Rosen:“ Perry Mason unterschied sich von Knarrenrauch. Der äußerst gerissene Mann ist, soweit wir das sehen können, sehr rechtschaffen und nutzt seine hohe Intelligenz und Geistesgegenwärtigkeit, um seine Mandanten aus Gefahren zu erretten. Aber er könnte uns an der Nase herumführen. Weil er clverer als wir ist. Sagt er wirklich die Wahrheit? Vielleicht ist sein Mandant ja schuldig?“

Sprecher: 1950 reiste Sayyed Qutb aus Amerika nach Ägypten zurück. Auch er war entschlossen, einen Weg zu finden, um die Zwänge des selbstsüchtigen Individualismus zu kontrollieren. Und während er reiste, faßte er einen neuen Gesellschaftstypus ins Auge. Er würde all die modernen Vorzüge der westlichen Wissenschaft und Technologie haben, aber ein politischerer Islam würde eine zentrale Rolle dabei spielen, den Individualismus im Zaum zu halten. Er würde ein moralisches Rahmenkonzept vorschreiben, dass die Menschen daran hindern würde, von ihren selbstsüchtigen Begierden überwältigt zu werden. Aber Qutb erkannte, daß sich die amerikanische Kultur bereits auf Ägypten ausdehnte und die Massen ihrem verführerischen Traum in die Falle gingen. Es bedurfte, so glaubte er, einer Elite – eine Avantgarde, welche diese Illusionen von Freiheit, genau der, welche er in Amerika gehabt hatte, durchschauen und dann die Massen führen würde, die höhere Wahrheit zu erkennen.
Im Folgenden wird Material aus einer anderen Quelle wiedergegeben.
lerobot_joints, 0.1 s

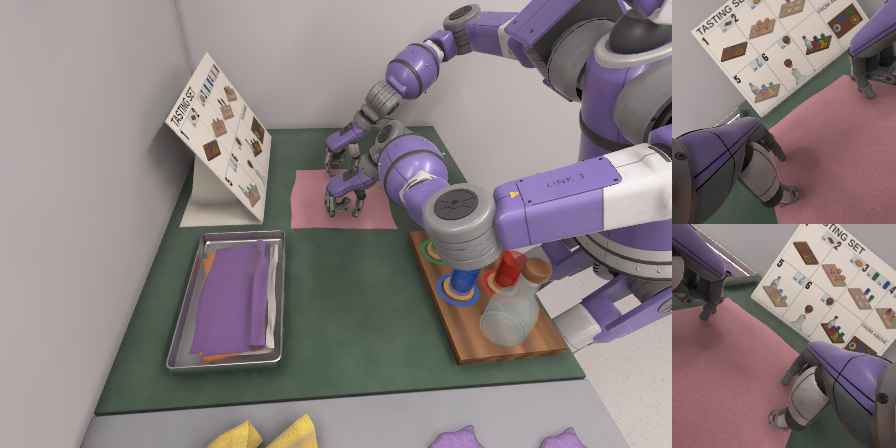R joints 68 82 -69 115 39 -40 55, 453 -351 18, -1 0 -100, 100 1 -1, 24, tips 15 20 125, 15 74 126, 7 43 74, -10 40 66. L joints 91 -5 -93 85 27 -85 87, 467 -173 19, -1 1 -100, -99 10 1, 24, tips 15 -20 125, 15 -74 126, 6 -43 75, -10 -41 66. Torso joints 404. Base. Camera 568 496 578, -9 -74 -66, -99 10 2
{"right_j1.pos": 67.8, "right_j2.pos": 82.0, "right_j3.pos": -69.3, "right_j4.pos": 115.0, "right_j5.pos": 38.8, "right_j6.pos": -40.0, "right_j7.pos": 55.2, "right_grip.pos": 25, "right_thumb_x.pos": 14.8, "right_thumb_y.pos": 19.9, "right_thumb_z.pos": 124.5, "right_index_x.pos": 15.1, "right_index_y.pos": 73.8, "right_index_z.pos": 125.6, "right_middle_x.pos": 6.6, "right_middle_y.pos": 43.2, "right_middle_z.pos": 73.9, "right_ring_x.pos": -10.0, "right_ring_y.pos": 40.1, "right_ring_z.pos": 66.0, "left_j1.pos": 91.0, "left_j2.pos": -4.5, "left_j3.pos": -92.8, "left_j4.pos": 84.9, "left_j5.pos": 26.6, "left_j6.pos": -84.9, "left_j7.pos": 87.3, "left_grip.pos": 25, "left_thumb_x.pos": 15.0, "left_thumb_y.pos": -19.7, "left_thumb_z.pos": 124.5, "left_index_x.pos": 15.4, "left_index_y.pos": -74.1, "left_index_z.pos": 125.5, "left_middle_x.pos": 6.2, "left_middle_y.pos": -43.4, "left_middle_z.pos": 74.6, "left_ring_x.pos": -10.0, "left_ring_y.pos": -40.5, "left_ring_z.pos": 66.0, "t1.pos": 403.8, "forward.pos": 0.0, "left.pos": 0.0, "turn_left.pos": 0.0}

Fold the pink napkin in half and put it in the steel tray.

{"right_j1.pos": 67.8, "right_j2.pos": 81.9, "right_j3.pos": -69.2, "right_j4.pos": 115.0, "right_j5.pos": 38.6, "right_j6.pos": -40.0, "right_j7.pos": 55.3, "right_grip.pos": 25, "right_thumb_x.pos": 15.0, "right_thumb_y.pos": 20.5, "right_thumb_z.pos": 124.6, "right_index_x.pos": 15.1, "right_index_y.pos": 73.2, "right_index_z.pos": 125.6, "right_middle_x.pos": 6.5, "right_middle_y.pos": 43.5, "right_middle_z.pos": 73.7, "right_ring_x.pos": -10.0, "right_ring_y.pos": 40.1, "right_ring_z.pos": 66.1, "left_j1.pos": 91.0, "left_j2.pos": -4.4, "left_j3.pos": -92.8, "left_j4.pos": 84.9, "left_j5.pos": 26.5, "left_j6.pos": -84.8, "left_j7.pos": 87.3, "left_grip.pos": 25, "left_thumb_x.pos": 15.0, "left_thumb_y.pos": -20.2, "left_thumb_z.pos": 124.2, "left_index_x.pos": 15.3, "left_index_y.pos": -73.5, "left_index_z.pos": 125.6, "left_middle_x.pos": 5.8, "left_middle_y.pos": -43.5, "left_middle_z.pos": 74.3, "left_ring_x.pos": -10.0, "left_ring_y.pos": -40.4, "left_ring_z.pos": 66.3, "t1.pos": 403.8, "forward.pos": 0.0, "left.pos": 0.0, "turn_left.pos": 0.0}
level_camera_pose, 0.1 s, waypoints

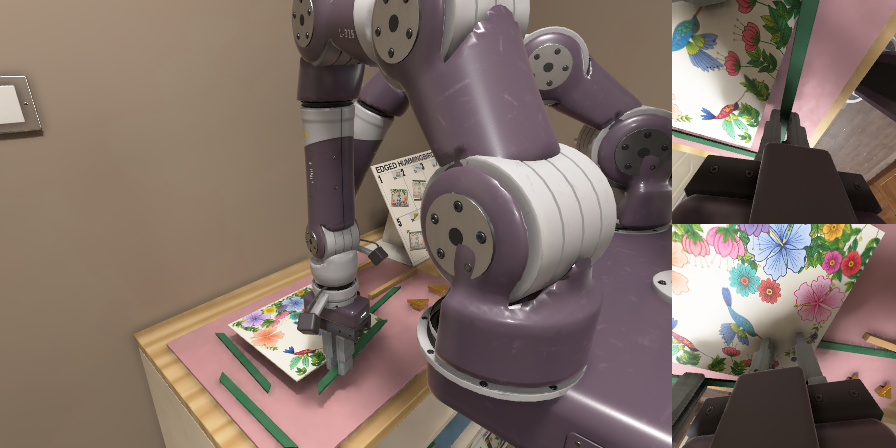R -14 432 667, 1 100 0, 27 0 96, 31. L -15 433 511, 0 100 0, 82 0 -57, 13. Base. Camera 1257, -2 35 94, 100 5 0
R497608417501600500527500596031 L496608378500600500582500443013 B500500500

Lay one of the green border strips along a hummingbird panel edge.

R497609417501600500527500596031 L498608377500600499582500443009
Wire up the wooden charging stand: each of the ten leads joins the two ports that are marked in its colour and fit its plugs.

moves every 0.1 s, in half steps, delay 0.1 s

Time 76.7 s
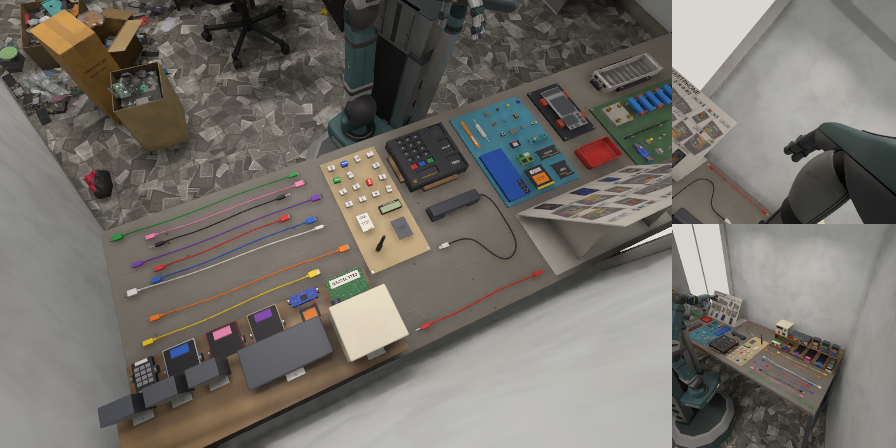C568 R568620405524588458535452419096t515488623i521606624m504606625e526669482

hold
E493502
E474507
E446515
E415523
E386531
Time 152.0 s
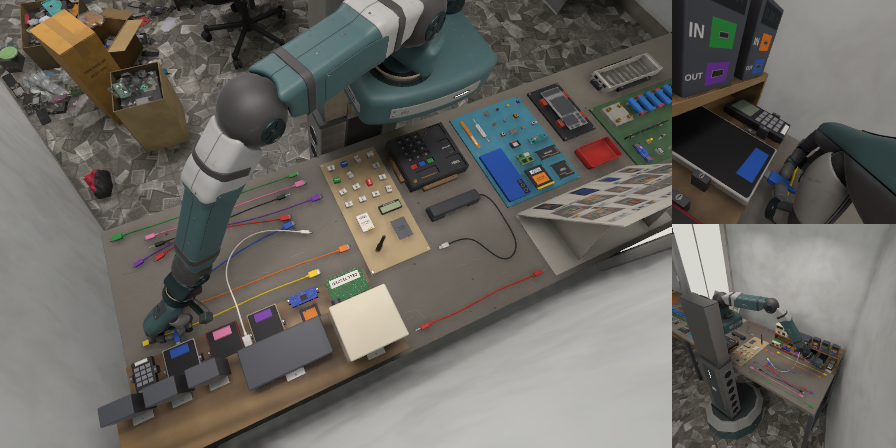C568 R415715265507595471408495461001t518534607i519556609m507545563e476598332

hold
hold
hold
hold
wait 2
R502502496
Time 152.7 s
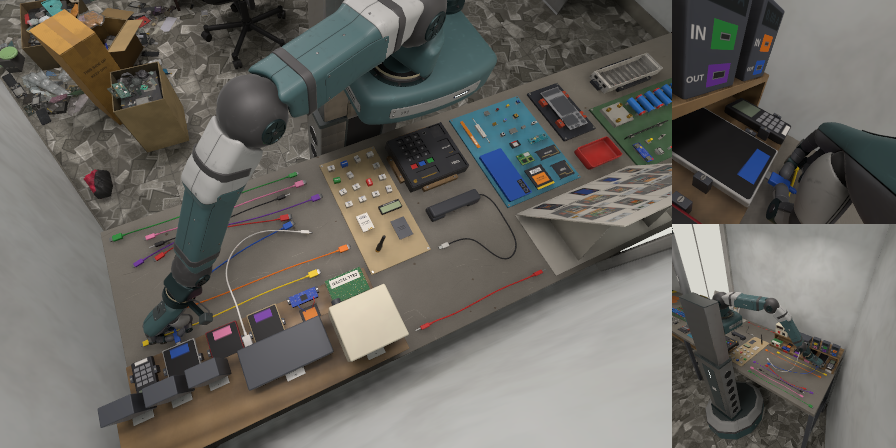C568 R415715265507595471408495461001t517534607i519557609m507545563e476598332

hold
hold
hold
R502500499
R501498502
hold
Dr. Azzam Tamimi, Institut für islamische politische Theorie:“Die Massen müssen angeführt werden. Und es ist diese Avantgarde-Gruppe, die verantwortlich sein wird für die Aufgabe, das Volk aus der Dunkelheit ins Licht des Islam zu führen. Denn die Massen waren ihren selbstsüchtigen Begierden erlegen und er wollte, dass die Avantgarde anders ist, rein, zusammenstehend, ausserhalb dieses ganzen korrupten Zustandes. Um die Menschen wieder zur Wahrheit zurückzuführen.“

Sprecher: Nach seiner Rückkehr wurde Qutb in Ägypten politisch aktiv. Er schloß sich einer Gruppe namens „Muslimischer Bruderschaft“ an, die wollte, daß der Islam eine Hauptrolle dabei spielte, die ägyptische Gesellschaft zu beeinflussen. Und 1952 unterstützte die Bruderschaft die von General Nasser geführte Revolution, die die letzten Überbleibsel der britischen Herrschaft stürzte. Aber Nasser stellte schnell klar, daß das neue Ägypten eine weltliche Gesellschaft sein werde, die westlichen Wertvorstellungen nacheifern würde. Er schmiedete schnell eine Allianz mit Amerika. Und die CIA kam nach Ägypten, um für das neue Regime Geheimdienste zu erschaffen. Angesichts dessen begann sich die Muslimische Bruderschaft gegen Nasser zu organisieren und 1954 wurden Qutb und andere führende Mitglieder der Bruderschaft durch Geheimdienste festgesetzt. Was Qutb dann geschah, sollte für die ganze Welt Konsequenzen haben.

[arabisch sprechende Stimme aus einem Gefangenenlager-Film]

Sprecher: Dieser Film wurde in den siebziger Jahren erstellt und zeigt, was in Nassers Zentralgefängnis während der fünfziger und sechziger Jahre geschah. Er beruht auf Zeugenaussagen Überlebender. Von der CIA angeleitete Folterer entfesselten eine Orgie der Gewalt gegen Mitglieder der „Muslimischen Bruderschaft“, die beschuldigt wurden, Nassers Sturz verabredet zu haben. Einmal wurde Qutb mit Tierfetten bedeckt und dann in eine Zelle zusammen mit Hunden gesperrt, die darauf trainiert waren, Menschen anzugreifen. In der Zelle erlitt er einen Herzanfall.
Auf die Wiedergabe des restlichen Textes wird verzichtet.